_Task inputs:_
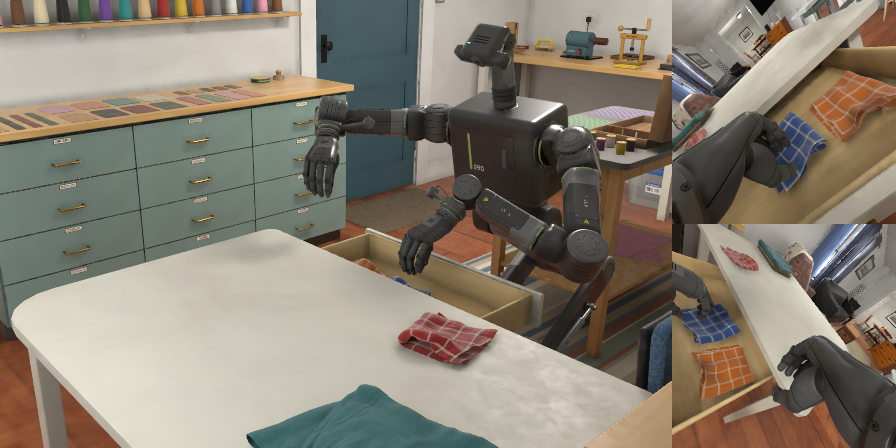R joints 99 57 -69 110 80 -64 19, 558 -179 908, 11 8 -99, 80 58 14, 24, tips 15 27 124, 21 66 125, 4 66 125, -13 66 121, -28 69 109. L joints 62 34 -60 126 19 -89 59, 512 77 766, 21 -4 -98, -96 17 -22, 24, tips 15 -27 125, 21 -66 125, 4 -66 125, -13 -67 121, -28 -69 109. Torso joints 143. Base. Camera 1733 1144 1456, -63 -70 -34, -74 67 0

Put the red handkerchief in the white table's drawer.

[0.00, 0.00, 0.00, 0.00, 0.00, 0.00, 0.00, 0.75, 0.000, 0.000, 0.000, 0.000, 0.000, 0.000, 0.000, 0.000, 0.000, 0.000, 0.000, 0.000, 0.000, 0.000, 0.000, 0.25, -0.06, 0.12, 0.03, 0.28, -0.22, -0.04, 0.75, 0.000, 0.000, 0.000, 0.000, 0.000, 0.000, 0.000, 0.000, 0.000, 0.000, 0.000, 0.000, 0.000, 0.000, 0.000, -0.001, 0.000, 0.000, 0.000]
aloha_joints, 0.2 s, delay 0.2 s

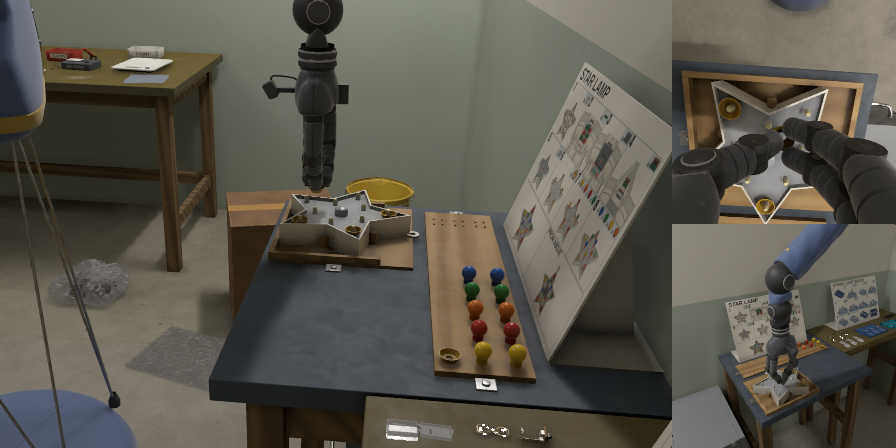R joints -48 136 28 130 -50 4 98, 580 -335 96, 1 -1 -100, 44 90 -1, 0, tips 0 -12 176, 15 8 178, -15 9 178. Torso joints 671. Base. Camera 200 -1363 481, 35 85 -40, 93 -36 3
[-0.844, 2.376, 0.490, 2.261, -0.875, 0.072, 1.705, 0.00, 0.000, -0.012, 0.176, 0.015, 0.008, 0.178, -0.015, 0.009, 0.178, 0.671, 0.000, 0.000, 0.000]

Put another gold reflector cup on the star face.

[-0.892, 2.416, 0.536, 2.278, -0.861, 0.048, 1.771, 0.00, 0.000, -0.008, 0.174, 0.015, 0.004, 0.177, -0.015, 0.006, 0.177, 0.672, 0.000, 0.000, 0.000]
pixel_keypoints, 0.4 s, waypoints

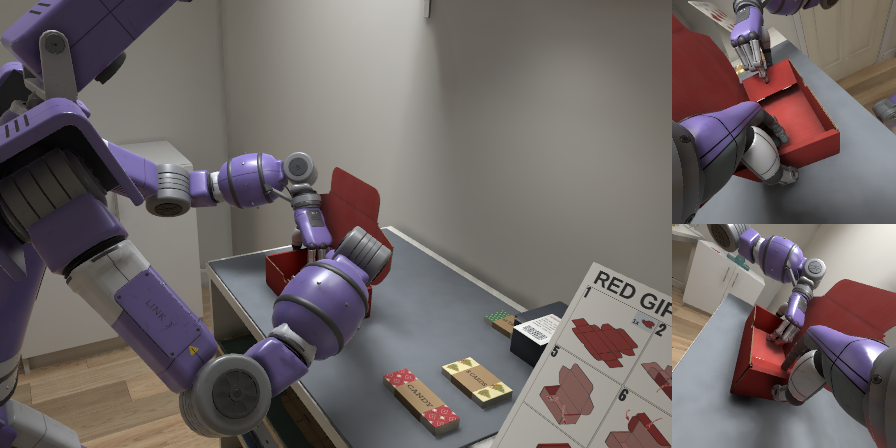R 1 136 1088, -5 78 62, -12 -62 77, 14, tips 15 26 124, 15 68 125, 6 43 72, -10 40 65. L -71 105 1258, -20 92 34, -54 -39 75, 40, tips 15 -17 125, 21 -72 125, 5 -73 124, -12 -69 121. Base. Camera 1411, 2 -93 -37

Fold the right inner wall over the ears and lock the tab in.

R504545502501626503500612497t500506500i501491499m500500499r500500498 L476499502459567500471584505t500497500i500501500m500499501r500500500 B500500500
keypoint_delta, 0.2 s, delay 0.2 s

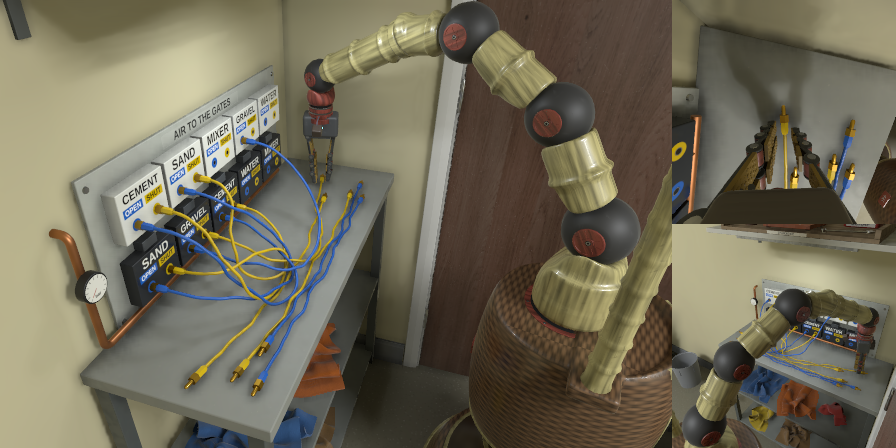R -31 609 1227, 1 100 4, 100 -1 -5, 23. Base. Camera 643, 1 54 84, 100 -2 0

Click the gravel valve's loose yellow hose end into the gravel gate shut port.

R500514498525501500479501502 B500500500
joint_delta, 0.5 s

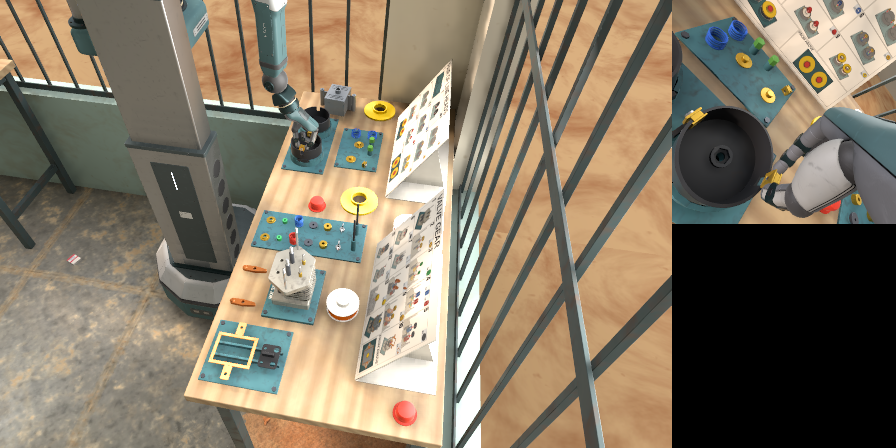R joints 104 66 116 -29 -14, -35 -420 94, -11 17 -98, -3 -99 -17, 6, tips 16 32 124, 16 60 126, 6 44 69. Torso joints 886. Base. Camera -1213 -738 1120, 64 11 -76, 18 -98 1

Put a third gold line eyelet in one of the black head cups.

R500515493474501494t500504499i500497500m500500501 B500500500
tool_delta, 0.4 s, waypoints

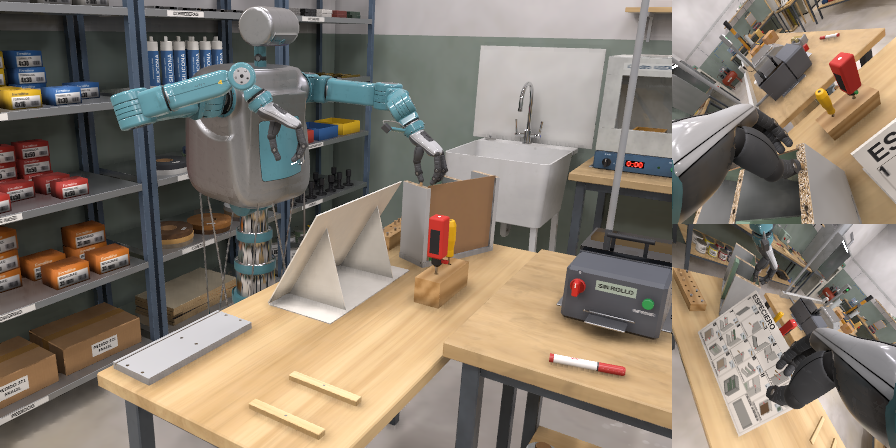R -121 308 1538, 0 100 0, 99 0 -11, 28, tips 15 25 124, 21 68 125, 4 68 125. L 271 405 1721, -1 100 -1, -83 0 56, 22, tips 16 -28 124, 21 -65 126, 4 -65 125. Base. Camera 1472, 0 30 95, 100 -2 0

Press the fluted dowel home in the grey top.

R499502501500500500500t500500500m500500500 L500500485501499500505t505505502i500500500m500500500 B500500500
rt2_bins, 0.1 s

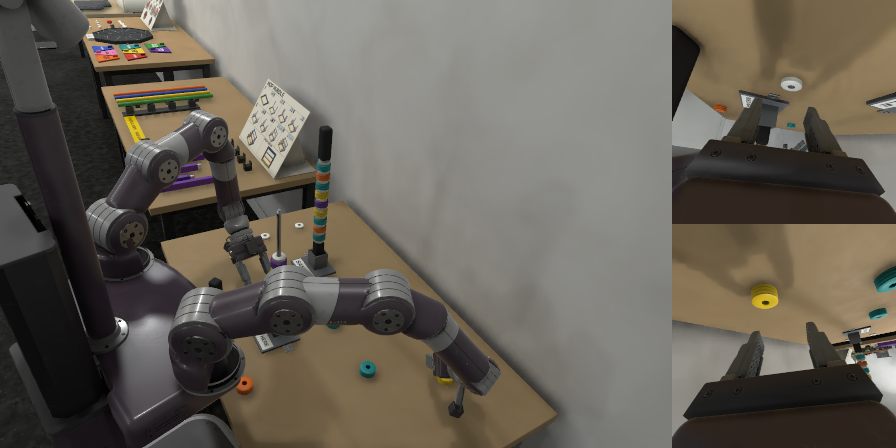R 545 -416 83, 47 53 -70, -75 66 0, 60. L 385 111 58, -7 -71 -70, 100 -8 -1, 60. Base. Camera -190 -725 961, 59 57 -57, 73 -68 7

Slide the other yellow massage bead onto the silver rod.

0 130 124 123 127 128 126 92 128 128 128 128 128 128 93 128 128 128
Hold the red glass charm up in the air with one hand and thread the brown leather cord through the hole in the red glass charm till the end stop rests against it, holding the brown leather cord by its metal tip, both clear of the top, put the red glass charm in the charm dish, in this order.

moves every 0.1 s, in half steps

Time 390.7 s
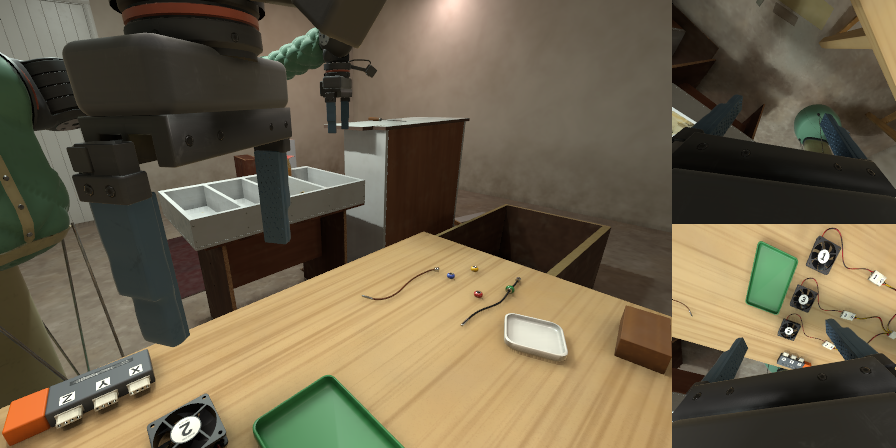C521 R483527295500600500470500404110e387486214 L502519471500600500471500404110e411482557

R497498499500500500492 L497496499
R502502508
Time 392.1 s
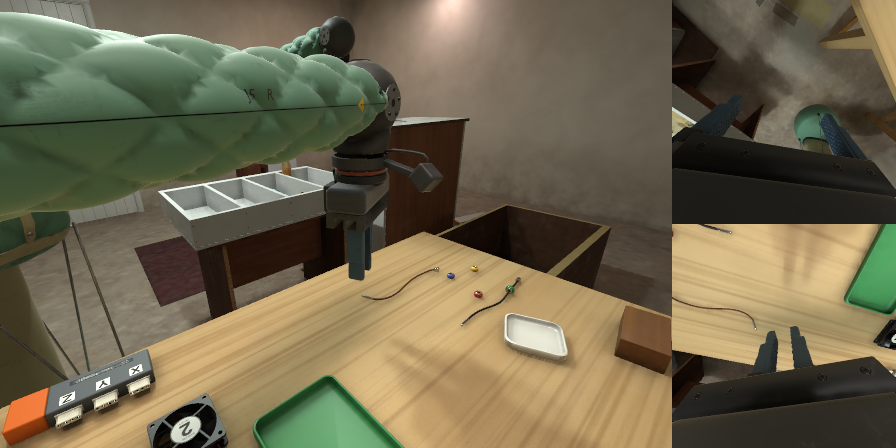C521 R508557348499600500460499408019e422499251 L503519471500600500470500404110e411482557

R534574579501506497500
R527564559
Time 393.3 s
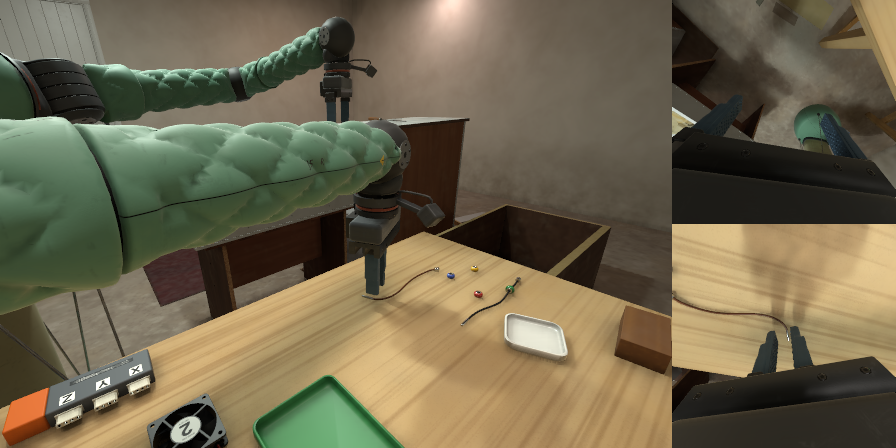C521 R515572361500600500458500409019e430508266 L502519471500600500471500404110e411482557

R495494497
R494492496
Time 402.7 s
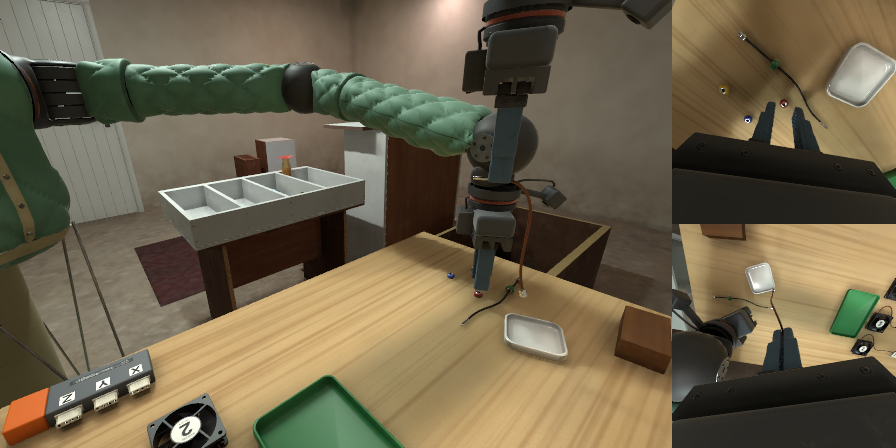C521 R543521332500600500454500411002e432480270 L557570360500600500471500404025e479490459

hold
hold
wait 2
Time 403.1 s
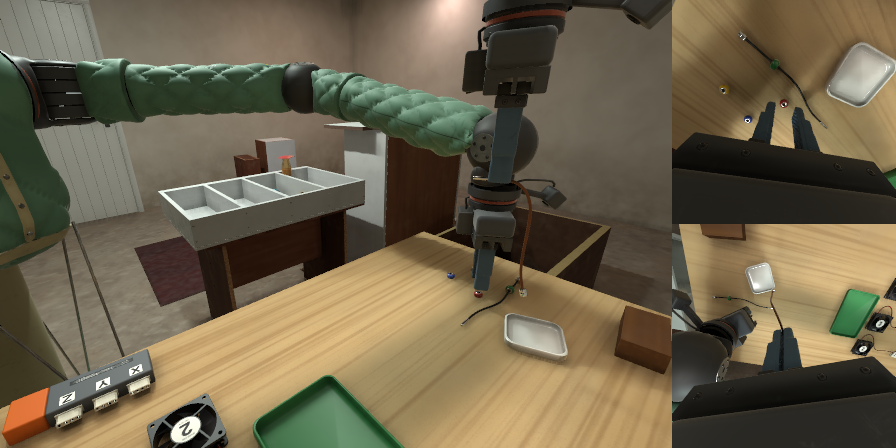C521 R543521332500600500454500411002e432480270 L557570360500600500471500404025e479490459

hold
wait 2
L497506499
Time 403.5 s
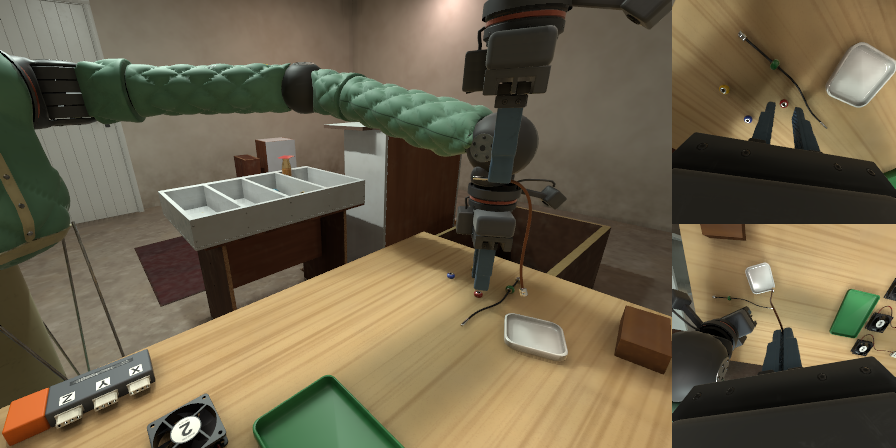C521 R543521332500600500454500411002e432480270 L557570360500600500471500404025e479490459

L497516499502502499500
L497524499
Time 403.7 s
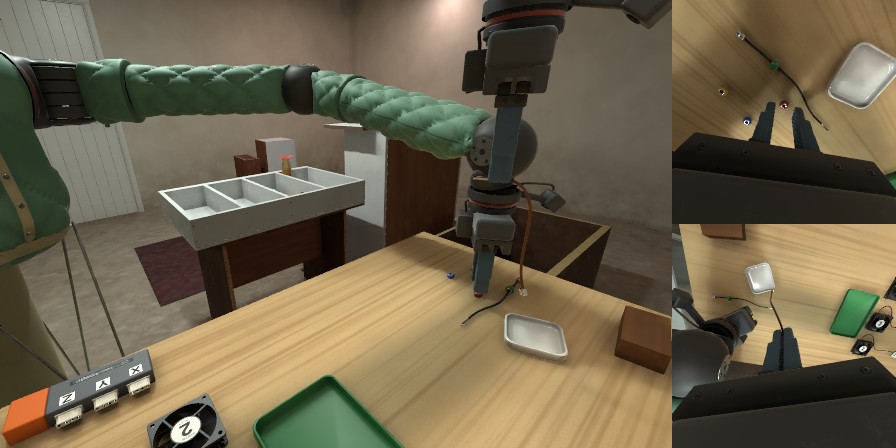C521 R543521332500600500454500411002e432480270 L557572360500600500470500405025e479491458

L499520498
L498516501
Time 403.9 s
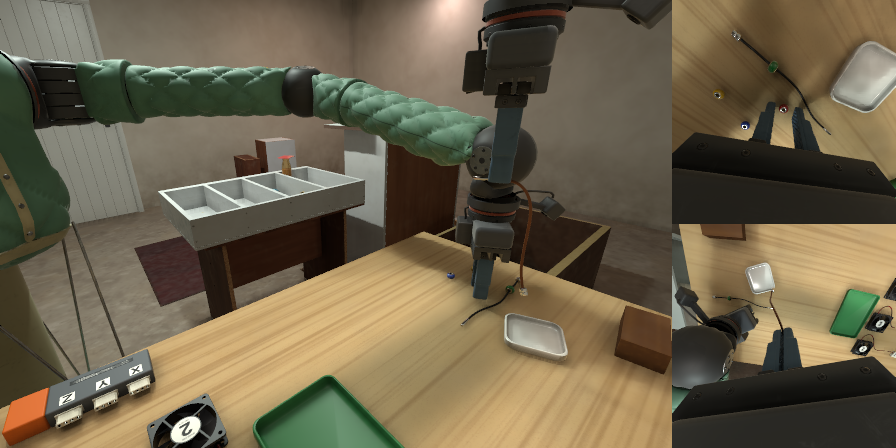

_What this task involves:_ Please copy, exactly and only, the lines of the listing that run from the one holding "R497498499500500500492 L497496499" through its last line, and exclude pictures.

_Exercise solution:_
R497498499500500500492 L497496499
R502502508
Time 392.1 s
C521 R508557348499600500460499408019e422499251 L503519471500600500470500404110e411482557

R534574579501506497500
R527564559
Time 393.3 s
C521 R515572361500600500458500409019e430508266 L502519471500600500471500404110e411482557

R495494497
R494492496
Time 402.7 s
C521 R543521332500600500454500411002e432480270 L557570360500600500471500404025e479490459

hold
hold
wait 2
Time 403.1 s
C521 R543521332500600500454500411002e432480270 L557570360500600500471500404025e479490459

hold
wait 2
L497506499
Time 403.5 s
C521 R543521332500600500454500411002e432480270 L557570360500600500471500404025e479490459

L497516499502502499500
L497524499
Time 403.7 s
C521 R543521332500600500454500411002e432480270 L557572360500600500470500405025e479491458

L499520498
L498516501
Time 403.9 s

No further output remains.